Several application domains require processing of tera/peta-bytes of data. Developing data-intensive applications with such massive datasets poses several challenges, with respect to data management, processing, and resource allocation. Furthermore, algorithms and their pertinent parameters that yield robust and near-optimal results are often determined through an iterative process for which interactive response times are essential. Thus, there is a need for being able to rapidly create scalable and parallel implementations of a variety of data analysis algorithms.

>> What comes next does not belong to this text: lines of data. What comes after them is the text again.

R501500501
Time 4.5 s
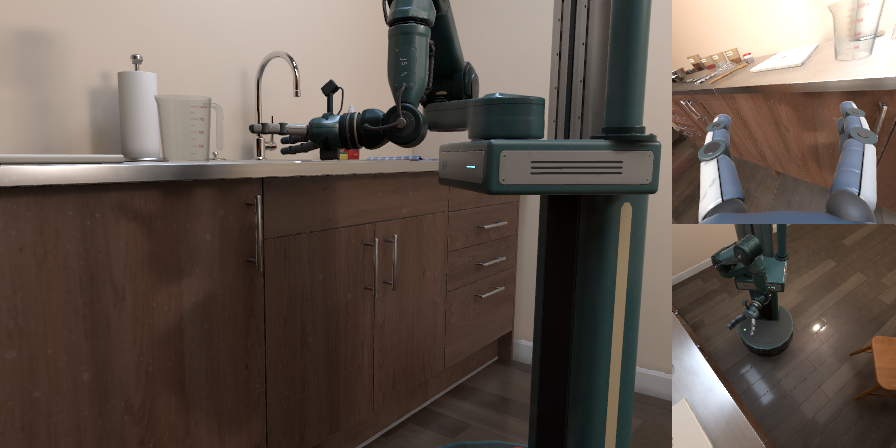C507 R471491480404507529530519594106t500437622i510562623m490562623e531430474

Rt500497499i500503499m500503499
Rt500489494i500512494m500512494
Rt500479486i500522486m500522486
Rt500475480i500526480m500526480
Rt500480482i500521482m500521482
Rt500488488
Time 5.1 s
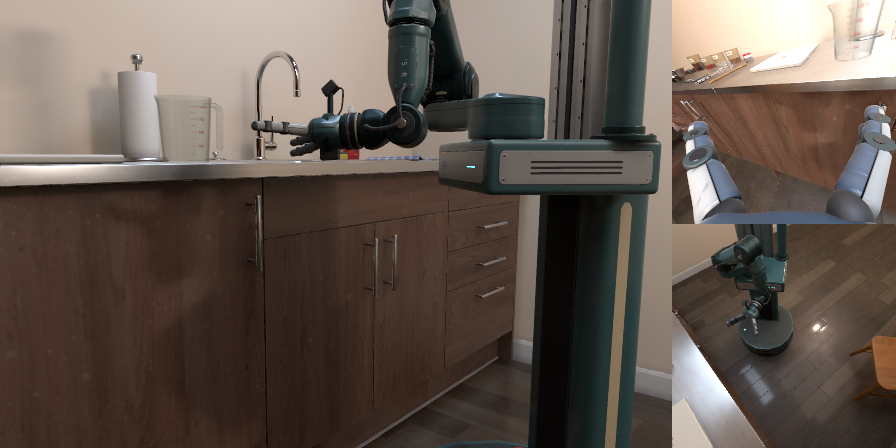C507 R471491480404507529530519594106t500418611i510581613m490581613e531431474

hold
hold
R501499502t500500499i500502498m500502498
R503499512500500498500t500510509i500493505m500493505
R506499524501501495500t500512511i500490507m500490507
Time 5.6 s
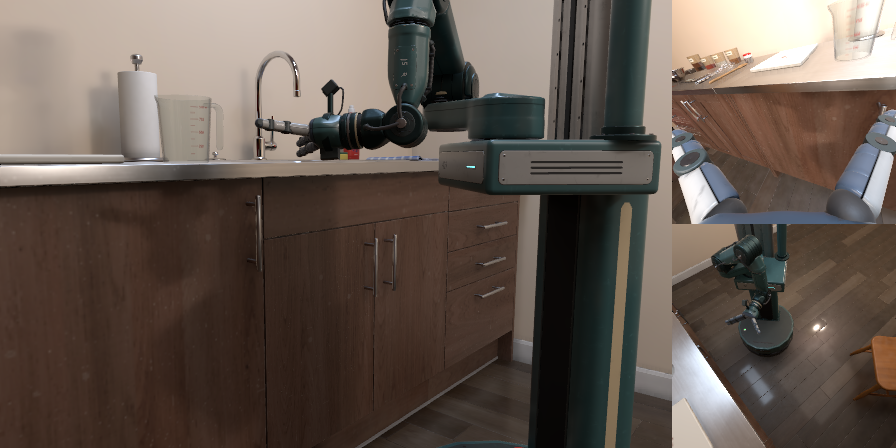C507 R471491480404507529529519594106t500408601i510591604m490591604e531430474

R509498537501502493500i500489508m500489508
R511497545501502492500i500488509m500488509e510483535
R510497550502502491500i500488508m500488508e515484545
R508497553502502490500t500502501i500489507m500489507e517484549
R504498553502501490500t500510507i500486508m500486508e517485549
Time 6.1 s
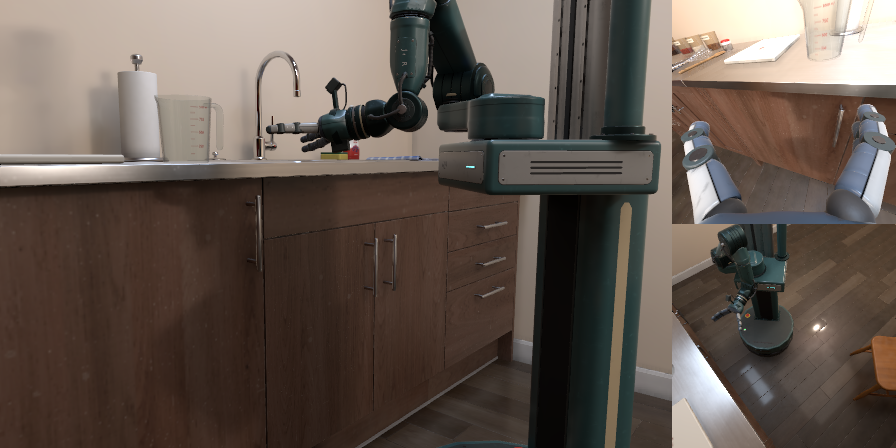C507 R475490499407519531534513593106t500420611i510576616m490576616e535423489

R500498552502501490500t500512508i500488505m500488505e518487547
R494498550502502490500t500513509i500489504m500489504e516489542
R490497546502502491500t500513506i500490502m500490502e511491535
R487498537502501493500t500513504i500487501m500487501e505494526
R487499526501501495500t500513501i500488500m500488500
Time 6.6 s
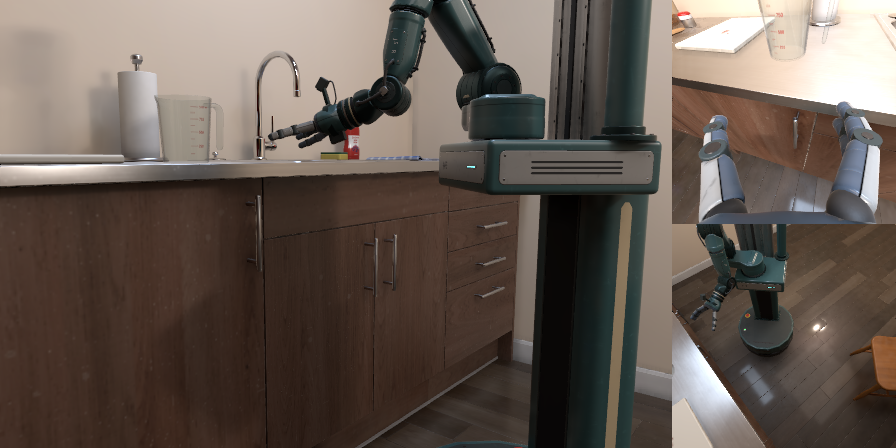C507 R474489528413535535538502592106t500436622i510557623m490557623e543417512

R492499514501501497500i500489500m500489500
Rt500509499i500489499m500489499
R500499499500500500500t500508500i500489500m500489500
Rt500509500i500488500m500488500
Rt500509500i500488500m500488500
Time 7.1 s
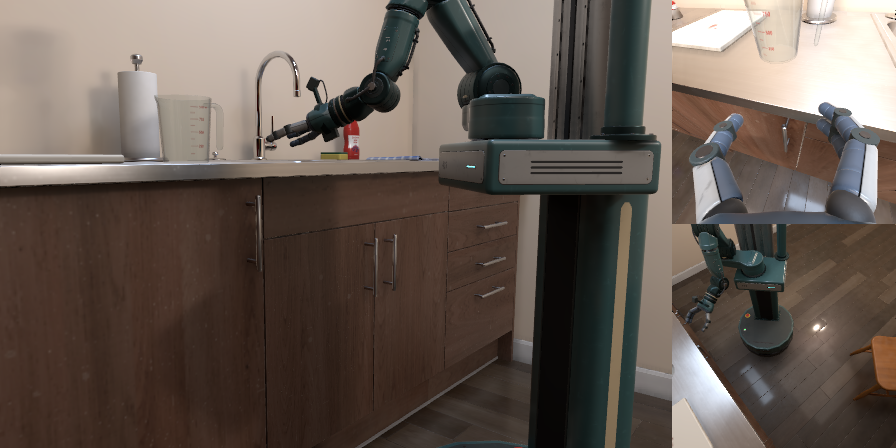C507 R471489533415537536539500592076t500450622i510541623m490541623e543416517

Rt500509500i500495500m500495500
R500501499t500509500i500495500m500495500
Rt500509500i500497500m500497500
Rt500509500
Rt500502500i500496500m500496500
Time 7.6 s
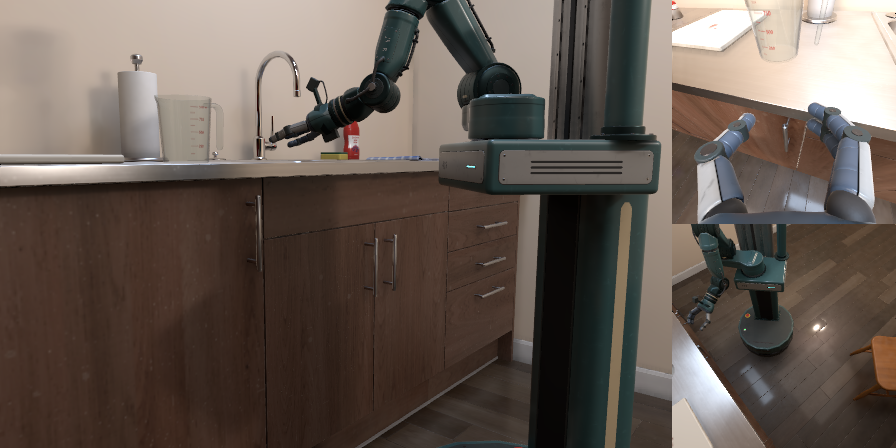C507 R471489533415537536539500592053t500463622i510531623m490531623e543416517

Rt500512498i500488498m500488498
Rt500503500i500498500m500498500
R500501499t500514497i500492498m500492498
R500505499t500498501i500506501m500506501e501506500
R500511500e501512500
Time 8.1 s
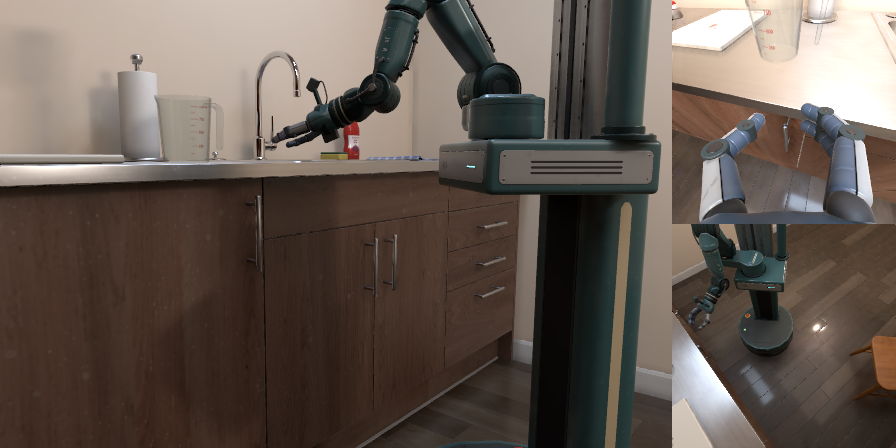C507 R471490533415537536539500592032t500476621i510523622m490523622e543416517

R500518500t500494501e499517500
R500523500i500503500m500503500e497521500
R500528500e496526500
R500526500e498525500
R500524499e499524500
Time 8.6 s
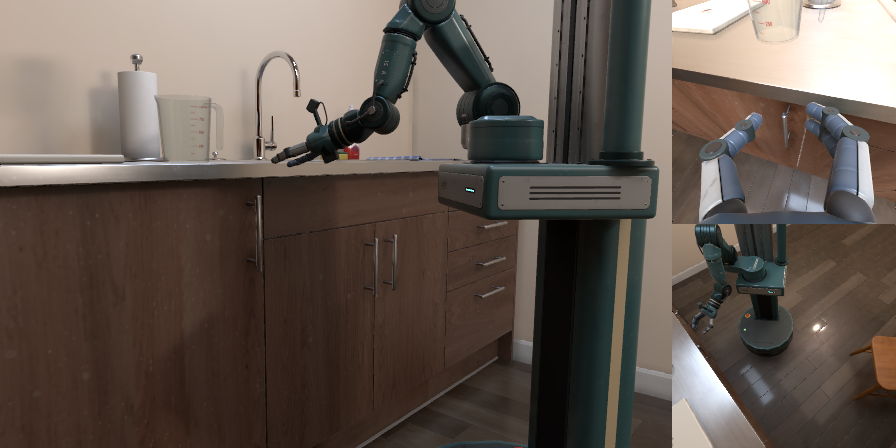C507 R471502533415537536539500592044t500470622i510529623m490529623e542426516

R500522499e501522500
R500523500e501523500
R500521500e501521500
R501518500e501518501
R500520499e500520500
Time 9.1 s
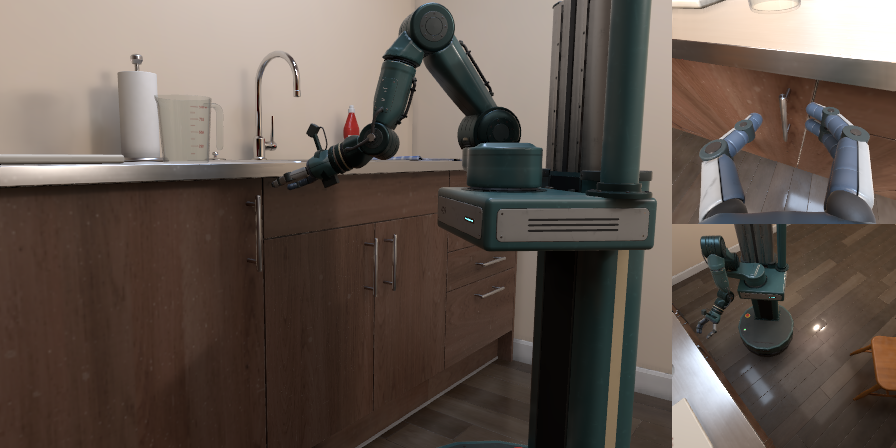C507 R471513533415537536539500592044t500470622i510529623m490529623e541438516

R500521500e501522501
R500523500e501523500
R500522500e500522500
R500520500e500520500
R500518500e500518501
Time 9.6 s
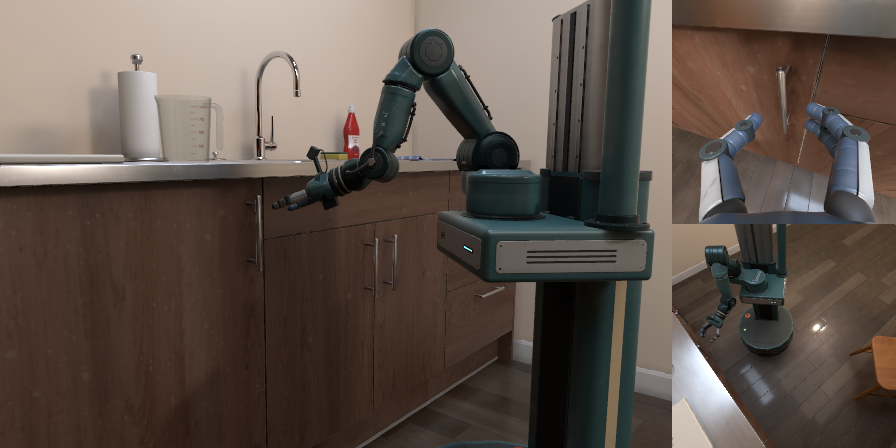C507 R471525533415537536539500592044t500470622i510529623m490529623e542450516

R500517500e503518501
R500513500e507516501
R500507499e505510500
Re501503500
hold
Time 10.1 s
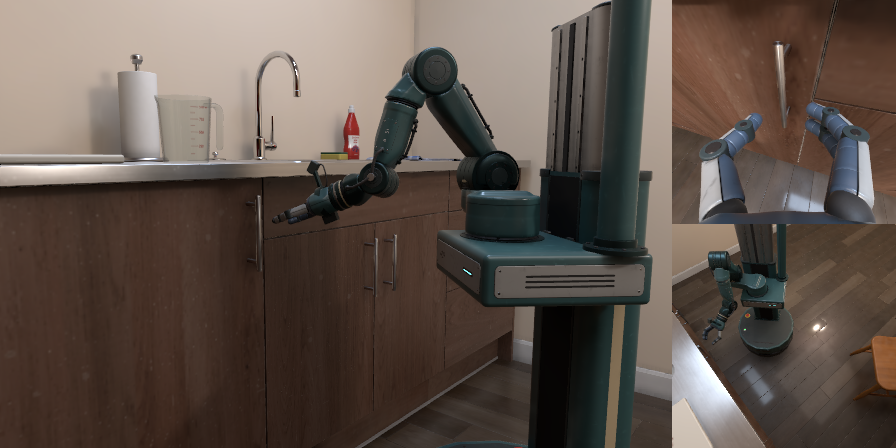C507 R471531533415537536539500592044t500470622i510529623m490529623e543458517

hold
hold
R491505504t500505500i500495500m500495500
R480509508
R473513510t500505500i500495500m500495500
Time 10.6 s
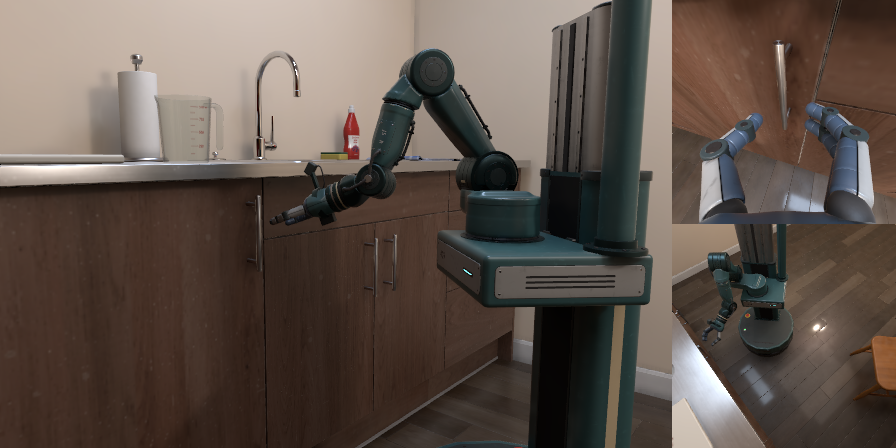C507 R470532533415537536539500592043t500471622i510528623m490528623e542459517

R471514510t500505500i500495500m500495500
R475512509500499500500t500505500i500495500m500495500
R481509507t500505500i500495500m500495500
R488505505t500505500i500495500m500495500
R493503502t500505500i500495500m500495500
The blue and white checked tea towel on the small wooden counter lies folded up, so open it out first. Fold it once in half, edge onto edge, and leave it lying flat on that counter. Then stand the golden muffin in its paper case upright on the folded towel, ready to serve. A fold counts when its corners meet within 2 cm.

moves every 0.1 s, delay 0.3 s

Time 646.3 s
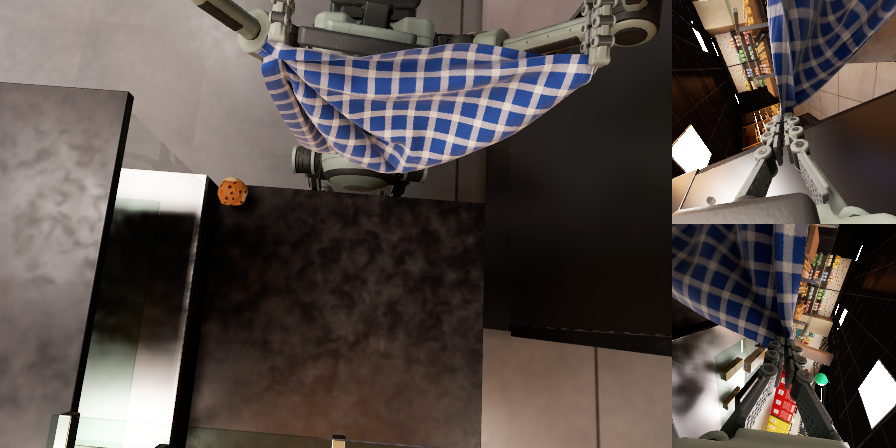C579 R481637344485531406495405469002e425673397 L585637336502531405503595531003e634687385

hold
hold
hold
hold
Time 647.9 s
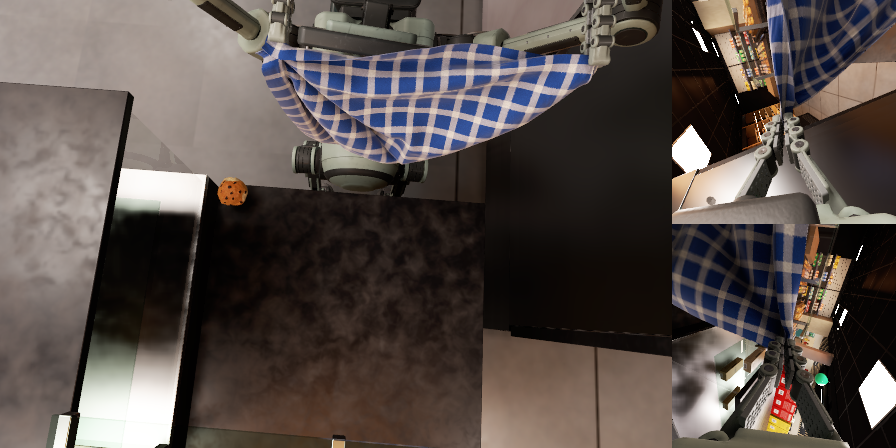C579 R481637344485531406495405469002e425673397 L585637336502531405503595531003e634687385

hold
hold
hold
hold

An emerging and critical area requiring large-scale data analysis is medical imaging. Complex algorithms and novel tools are required to be able to analyze such data. In the project, we consider data obtained from fMRI (functional MRI). Driven by this domain, this project focuses on how algorithm design, API design, and runtime system development can be combined to provide effective data-intensive solutions for spatio-temporal data analysis. Particularly, we target the following four questions: 1) How can we exploit the map-reduce paradigm to accelerate advances in neuroimaging and related medical fields? . 2) What are some of the challenges in using map-reduce paradigm for neuroimage analysis? 3) What alternative interface to the current map-reduce API can provide still provide ease of expression of data analysis algorithms, while enabling better performance? 4) Can we use the map-reduce and similar paradigms starting from high-level languages, such as Matlab?
This project will also make substantial contributions towards teaching, human resource development, and increasing diversity. Most of the requested funds will be used for supporting Ph.D students on this project. PI Agrawal expects to involve at least one of his three current female Ph.D students in this project. PI Machiraju also engages with several undergraduate students at the medical campus of OSU.